Table 2 : Cases ongoing at 31 December 2006 by sector, and their financial impact

Sector | Cases pending at 31 December 2006 | Estimated financial impact (€million) |

Agriculture | 65 | 202.7 |

Structural Funds | 46 | 192.9 |

Customs | 111 | 748.9 |

Direct Expenditure | 118 | 293.4 |

Internal Investigations | 91 | 301 |

Total | 431 | 1 738.8 |

For more details concerning OLAF investigations and comparison with previous years, see the OLAF Report [12].

2. Fraud prevention

2.1. Risk analysis and management, control systems

As part of a sound control system, appropriate assessment and management of risk help ensure that taxpayers’ money is spent properly when implementing policies. This area is currently being developed within the Commission as well as in Member States, to ensure proactive protection of financial interests, prevention and targeted action.

2.1.1. Measures relating to expenditure

For some years the Commission has used risk management not just in relation to expenditure but more generally too. Acknowledging the need for a common approach to risk management [13], the Commission has taken a number of steps since 2006 [14]. The objective is to improve the decision-making process, to increase effectiveness and to strengthen the reliability of management systems. In this context, Commission departments now have a common methodology for analysing risk and choosing the right response. In the latter part of 2006, a pilot study was carried out to test a structure meant to improve risk management for several departments and bring about more effective management by grouping services. That structure is to be put on a permanent footing in 2007.

At national level all Member States have rules in their budgetary procedures to help managers to assess and manage the financial risks involved in awarding grants and public contracts, in particular to verify the reliability of potential beneficiaries [15].

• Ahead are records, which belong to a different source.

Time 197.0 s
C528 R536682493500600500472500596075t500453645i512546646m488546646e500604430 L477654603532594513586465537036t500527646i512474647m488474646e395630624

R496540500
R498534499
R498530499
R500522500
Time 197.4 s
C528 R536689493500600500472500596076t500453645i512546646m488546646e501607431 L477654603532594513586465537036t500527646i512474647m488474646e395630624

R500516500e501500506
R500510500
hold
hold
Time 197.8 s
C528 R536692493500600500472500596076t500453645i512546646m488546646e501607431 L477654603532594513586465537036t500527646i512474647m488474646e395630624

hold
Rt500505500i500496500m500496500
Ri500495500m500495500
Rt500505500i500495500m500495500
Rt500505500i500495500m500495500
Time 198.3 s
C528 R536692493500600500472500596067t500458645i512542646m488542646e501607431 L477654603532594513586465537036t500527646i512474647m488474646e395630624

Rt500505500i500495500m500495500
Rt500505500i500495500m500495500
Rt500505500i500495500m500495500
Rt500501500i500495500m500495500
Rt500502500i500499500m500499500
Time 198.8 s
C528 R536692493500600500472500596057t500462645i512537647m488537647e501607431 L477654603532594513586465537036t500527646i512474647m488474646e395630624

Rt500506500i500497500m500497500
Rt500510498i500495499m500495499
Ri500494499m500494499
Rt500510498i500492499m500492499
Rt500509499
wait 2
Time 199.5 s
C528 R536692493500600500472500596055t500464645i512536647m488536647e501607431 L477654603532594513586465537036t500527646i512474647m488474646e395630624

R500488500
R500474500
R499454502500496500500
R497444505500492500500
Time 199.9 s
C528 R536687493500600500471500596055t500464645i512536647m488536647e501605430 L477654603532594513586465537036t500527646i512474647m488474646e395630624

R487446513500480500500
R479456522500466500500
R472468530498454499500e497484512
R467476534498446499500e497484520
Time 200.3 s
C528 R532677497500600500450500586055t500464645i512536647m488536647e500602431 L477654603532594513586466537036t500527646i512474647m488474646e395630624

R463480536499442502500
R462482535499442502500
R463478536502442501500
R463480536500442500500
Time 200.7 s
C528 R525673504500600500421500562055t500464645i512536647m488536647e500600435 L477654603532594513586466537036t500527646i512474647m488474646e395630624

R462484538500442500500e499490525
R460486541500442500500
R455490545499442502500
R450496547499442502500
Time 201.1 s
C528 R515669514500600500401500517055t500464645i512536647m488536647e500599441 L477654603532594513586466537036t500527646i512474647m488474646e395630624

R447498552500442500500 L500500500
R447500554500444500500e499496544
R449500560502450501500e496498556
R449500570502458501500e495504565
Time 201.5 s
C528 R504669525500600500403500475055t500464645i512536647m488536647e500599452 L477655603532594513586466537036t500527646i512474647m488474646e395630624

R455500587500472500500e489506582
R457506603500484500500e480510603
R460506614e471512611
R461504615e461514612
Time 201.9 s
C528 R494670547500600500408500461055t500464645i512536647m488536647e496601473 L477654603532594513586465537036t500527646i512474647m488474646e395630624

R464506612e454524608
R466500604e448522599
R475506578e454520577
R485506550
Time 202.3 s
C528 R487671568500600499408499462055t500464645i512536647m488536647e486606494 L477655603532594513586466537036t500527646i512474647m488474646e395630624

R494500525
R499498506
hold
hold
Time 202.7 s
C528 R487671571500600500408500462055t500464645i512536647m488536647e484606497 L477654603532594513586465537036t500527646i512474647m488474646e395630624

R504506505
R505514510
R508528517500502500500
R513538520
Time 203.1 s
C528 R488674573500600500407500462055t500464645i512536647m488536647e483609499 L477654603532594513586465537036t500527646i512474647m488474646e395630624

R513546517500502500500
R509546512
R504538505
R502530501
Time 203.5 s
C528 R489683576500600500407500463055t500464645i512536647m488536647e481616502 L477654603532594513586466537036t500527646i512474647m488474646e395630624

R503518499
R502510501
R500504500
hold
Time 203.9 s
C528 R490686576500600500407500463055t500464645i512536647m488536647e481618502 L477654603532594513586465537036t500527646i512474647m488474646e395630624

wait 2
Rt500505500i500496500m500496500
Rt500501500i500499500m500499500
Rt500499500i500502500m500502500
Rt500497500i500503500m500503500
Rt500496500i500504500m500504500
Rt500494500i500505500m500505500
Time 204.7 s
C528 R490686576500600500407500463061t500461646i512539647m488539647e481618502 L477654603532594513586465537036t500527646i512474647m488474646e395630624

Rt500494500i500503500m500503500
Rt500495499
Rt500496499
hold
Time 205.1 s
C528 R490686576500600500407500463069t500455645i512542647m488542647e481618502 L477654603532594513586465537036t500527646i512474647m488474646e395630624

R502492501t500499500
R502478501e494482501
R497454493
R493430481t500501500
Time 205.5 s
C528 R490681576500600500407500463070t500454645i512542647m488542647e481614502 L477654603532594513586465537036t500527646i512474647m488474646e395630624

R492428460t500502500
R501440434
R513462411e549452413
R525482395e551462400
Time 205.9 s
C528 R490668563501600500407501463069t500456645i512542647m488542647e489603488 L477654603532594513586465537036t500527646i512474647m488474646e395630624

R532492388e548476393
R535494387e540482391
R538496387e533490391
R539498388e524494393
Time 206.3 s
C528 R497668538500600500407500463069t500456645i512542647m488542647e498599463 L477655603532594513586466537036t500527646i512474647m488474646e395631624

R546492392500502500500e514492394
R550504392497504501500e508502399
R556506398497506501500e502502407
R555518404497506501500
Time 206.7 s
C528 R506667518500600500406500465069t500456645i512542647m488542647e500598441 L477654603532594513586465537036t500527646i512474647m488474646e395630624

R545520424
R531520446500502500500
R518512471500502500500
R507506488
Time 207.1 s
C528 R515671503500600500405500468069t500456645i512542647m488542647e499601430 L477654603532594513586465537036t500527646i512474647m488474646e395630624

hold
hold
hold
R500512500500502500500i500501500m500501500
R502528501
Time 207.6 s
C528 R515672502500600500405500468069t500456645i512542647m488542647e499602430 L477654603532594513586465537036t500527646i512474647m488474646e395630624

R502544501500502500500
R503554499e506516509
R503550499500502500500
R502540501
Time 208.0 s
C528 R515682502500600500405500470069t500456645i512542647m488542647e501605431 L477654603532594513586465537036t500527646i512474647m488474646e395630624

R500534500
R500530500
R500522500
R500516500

The new financial rules introduced in 2006 [16] require to national administrations establish effective internal control systems and perform the necessary inspections on the EU funds they manage. This means providing information and reporting each year on controls and audits.

Approximately half of the Member States have general national guidelines (instructions or good practices) [17] or rules on risk assessment and management in specific fields [18].

Nine Member States have special tools for assessing the risk posed by new recipients of public funds. For example, in Ireland additional information not yet available on new applicants may be sought at the grant assessment stage. In Poland first-time CAP beneficiaries are more likely to be referred for on-site inspection.

When a beneficiary is identified as posing a risk, this may result in tighter checks by the managing authority [19] or in a systematic requirement for special guarantees [20].

When a (national or Community) grant or public contract is awarded, applicants are required by managing authorities to submit relevant documents declaring that they fulfil the criteria. In some Member States the managing authorities have access to specific databases to check the accuracy of the declarations by applicants; these include databases on tax (accessible in more than half of the Member States [21]), on financial institutions [22] and on persons and corporate bodies ordered to pay penalties in either administrative [23] or criminal proceedings [24]. In Hungary, a 2006 law establishes a new creditor protection register to provide full and up-to-date information on creditworthiness and measures to be taken by the courts against registered companies.

2.1.2. Customs

The national customs authorities have for a long time been using risk analysis to identify potential illegal activities and to target controls more effectively. Over the years coordination at European level has improved the effectiveness of actions taken by the national authorities.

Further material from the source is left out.